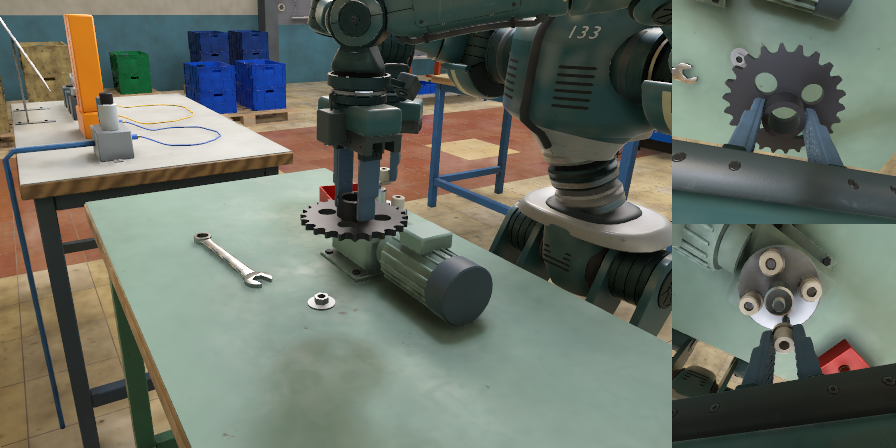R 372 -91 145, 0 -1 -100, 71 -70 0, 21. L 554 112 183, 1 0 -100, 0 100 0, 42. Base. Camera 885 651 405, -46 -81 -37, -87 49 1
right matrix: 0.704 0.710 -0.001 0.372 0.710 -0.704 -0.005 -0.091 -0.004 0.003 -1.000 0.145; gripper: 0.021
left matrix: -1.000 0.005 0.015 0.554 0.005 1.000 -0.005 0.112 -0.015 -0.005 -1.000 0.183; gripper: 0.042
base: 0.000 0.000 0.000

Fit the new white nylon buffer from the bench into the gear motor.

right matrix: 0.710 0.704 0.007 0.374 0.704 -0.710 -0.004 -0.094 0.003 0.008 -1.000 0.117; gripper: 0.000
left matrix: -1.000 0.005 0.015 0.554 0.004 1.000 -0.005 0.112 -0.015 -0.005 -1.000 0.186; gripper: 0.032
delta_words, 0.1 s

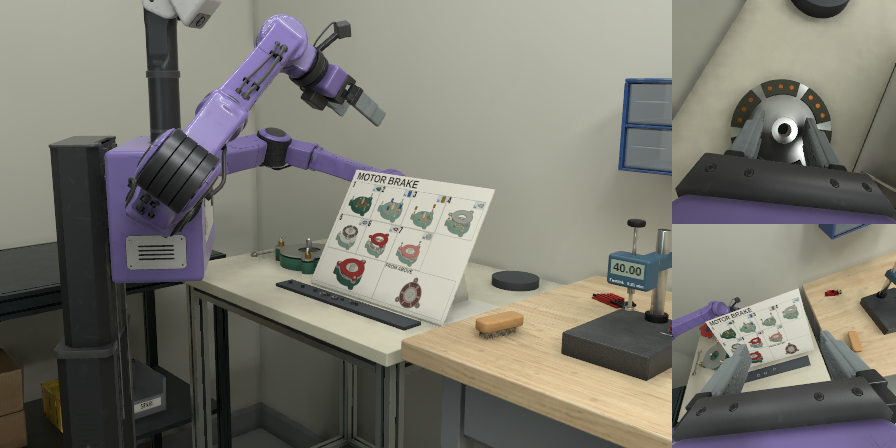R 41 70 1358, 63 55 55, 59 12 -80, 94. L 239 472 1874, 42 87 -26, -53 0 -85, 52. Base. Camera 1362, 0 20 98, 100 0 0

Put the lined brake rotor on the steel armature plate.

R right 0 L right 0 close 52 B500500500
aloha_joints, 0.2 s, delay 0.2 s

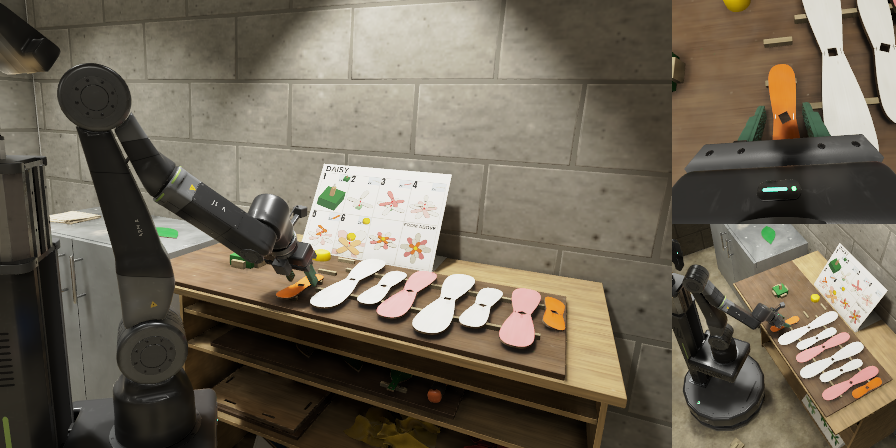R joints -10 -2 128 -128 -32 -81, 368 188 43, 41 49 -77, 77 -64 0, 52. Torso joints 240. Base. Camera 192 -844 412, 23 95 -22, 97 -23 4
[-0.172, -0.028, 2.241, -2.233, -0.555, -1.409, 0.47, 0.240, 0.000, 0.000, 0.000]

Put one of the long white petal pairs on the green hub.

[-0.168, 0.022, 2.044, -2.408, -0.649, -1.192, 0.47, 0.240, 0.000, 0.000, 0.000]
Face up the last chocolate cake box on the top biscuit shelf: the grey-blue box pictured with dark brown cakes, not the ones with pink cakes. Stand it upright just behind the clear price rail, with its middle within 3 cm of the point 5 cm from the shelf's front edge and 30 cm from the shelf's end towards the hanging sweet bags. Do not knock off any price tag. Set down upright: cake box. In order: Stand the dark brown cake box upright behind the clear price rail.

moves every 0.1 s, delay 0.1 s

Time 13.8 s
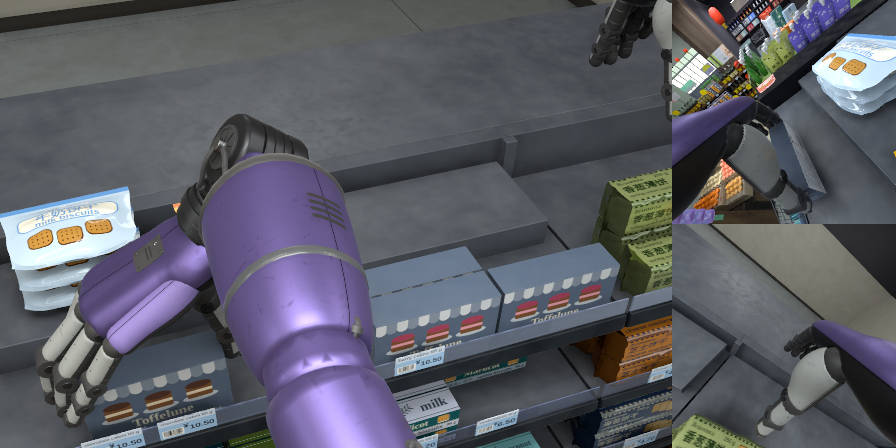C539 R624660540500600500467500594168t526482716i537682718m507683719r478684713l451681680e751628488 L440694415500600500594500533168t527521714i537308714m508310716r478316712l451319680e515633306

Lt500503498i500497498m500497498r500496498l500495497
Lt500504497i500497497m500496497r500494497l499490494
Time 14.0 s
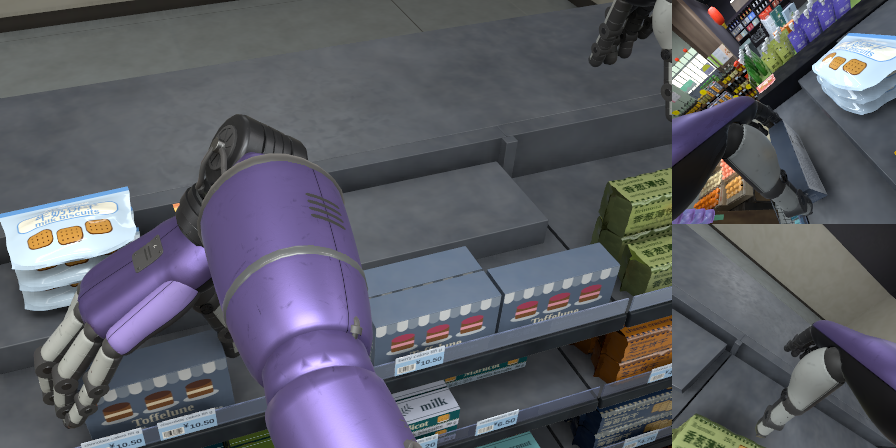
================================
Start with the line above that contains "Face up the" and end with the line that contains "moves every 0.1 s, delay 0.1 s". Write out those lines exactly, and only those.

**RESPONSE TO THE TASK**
Face up the last chocolate cake box on the top biscuit shelf: the grey-blue box pictured with dark brown cakes, not the ones with pink cakes. Stand it upright just behind the clear price rail, with its middle within 3 cm of the point 5 cm from the shelf's front edge and 30 cm from the shelf's end towards the hanging sweet bags. Do not knock off any price tag. Set down upright: cake box. In order: Stand the dark brown cake box upright behind the clear price rail.

moves every 0.1 s, delay 0.1 s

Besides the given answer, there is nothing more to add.